While the MEBN will provide a complex system for answering specific questions relating to the management of patients with HCC, there are other tools available for the Probabilistic Layer of the PSM database system. In recent years, high-performance NoSQL databases have been used to find relationships between entities in very large networks, often with billions of objects. These database systems have been utilized for seeking information (e.g. Google), with vast social networks (e.g. Facebook), and to catalogue and find relationships in genetics research. These systems are known for their rapid answering time for complex queries, i.e.—traversals. One form of NoSQL database, the Graph Databases, may be especially useful by incorporating the IEs of the PSM template. Graph Databases can provide persistent storage for large volumes of data (nodes), to display relationships between entities implicit in the model (edges), to allow a unified view for multiple sources, and, are sufficiently flexible to manage unknown or dynamic schemas. Most importantly, Graph Databases can facilitate analysis of the connected information in network-like structures.

The ability of Graph Databases to find relationships within vast amounts of data will help provide a link between the domain of genetics and biomarkers research with the PSM. Figure 12.7 shows a portion of a simplified Entity-Relationship Diagram for a relational database that may be linked to a Graph database for research in biomarker and targeted therapies. Fifth order IEs relating to biomarkers and targeted therapies for HCC are displayed.

Fig. 12.7
figure 7

A portion of a simplified entity-relationship diagram for a relational database that may be linked to a graph database for research in biomarker and targeted therapies is shown displaying the 5th order information entities relating to biomarkers and targeted therapies for HCC

12.1.2.1.3 Action Layer

The third layer of the generic PSM database structure can be considered an Action Layer that will be designed to perform many of the tasks that will be required to update the PSM databases. The tasks performed as part of this action layer include data processing that will be required to ensure the increasing accuracy of the MEBN as indicated in Pearl’s Theorem or Algorithm. These tasks may be accomplished by means of triggered sub-programs, and may include updating lab values in a graph database, recalculating probabilities in MEBNs, extracting data from structured reports such as imaging studies, and extracting data from the wide variety of local and remote repositories (e.g. genetic data). The system could be used locally at a clinical liver cancer center to monitor patient assessments, treatments, and outcomes.

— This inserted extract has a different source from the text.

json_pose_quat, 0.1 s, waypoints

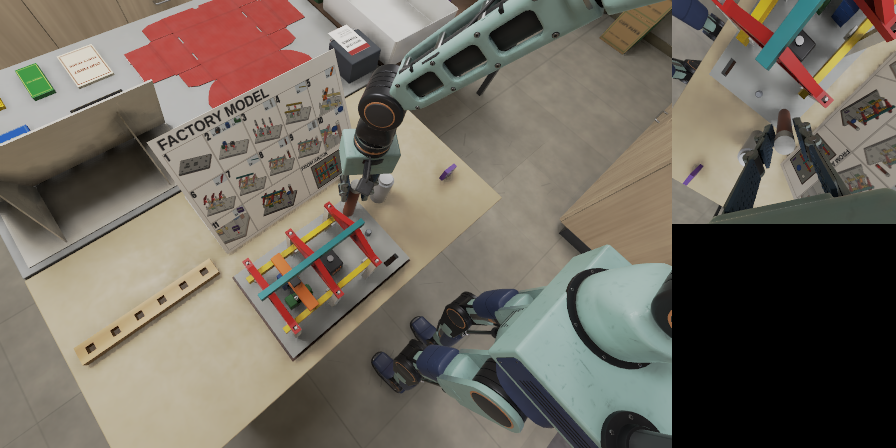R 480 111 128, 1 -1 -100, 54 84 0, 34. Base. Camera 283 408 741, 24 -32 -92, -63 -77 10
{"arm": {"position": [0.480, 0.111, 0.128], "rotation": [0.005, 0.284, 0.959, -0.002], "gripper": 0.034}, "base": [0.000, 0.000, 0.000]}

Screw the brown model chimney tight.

This process will be facilitated when links can be established to provide access to medical research databases, as well as to established treatment registries through the TIMMS infrastructure as shown in Fig. 2.1, Chap. 2.

Conclusion

In this Chapter we have outlined the required structure and function of an ITS-PM that would be suitable to establish a use-case utilizing HCC within the context of the PSM and MGT. The database structure, composed of three layers, has been described and sample entity-relationship diagrams populated from the clinical material described in Chaps. 311 have been presented.

RM-ODP and SOA can provide the comprehensive methodologies to be employed to successfully meet the requirements for such an elaborate system.

In the concluding Chapter, the proposed benefits of this ITS-PM will be presented in the form of expert recommendations and outlook for PPPM and HCC.